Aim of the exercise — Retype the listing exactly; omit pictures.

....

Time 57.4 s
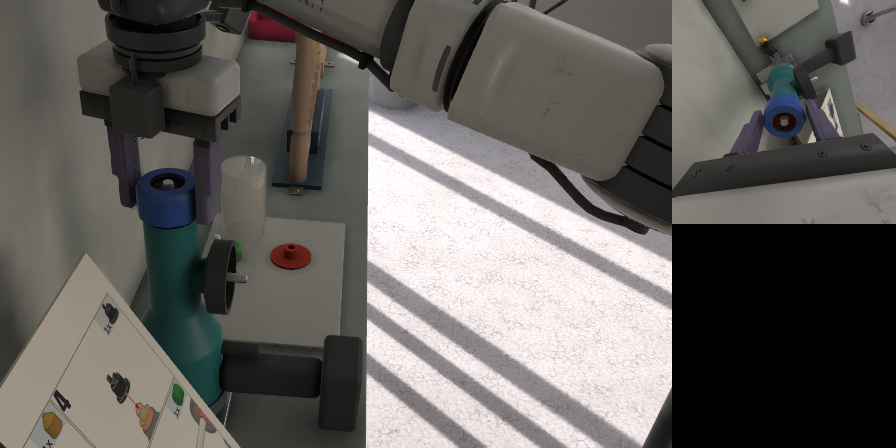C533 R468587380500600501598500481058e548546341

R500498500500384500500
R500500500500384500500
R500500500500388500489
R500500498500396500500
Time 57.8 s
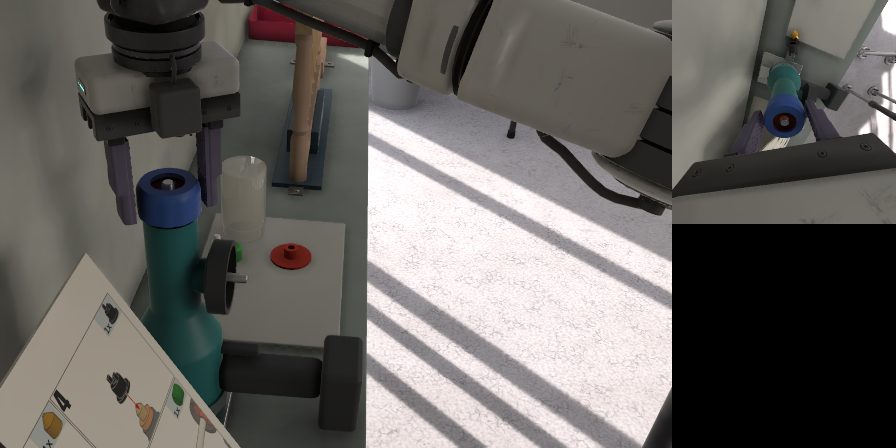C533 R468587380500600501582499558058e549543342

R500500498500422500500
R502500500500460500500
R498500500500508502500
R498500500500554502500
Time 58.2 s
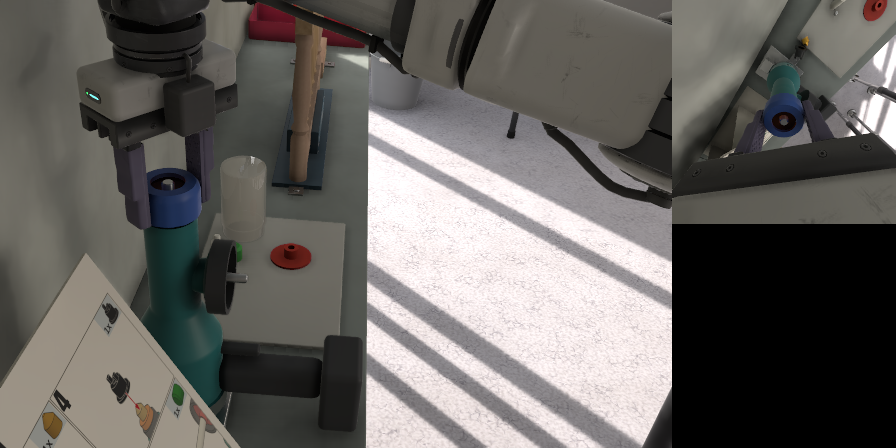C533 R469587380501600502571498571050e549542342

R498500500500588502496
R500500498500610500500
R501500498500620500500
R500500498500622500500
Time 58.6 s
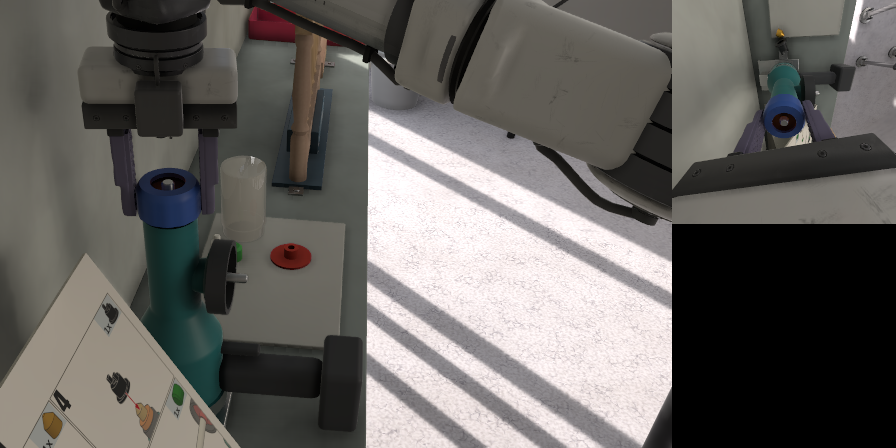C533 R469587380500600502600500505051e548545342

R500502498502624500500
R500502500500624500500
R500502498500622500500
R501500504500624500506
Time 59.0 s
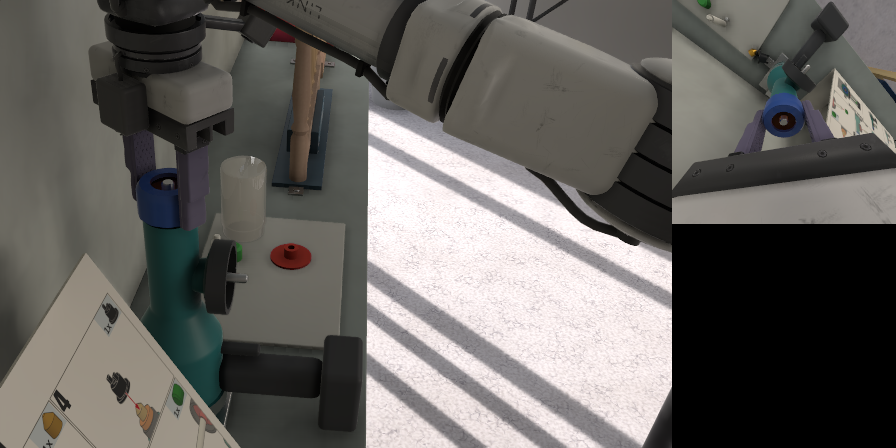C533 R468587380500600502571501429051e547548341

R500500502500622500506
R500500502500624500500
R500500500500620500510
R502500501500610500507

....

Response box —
Time 57.4 s
C533 R468587380500600501598500481058e548546341

R500498500500384500500
R500500500500384500500
R500500500500388500489
R500500498500396500500
Time 57.8 s
C533 R468587380500600501582499558058e549543342

R500500498500422500500
R502500500500460500500
R498500500500508502500
R498500500500554502500
Time 58.2 s
C533 R469587380501600502571498571050e549542342

R498500500500588502496
R500500498500610500500
R501500498500620500500
R500500498500622500500
Time 58.6 s
C533 R469587380500600502600500505051e548545342

R500502498502624500500
R500502500500624500500
R500502498500622500500
R501500504500624500506
Time 59.0 s
C533 R468587380500600502571501429051e547548341

R500500502500622500506
R500500502500624500500
R500500500500620500510
R502500501500610500507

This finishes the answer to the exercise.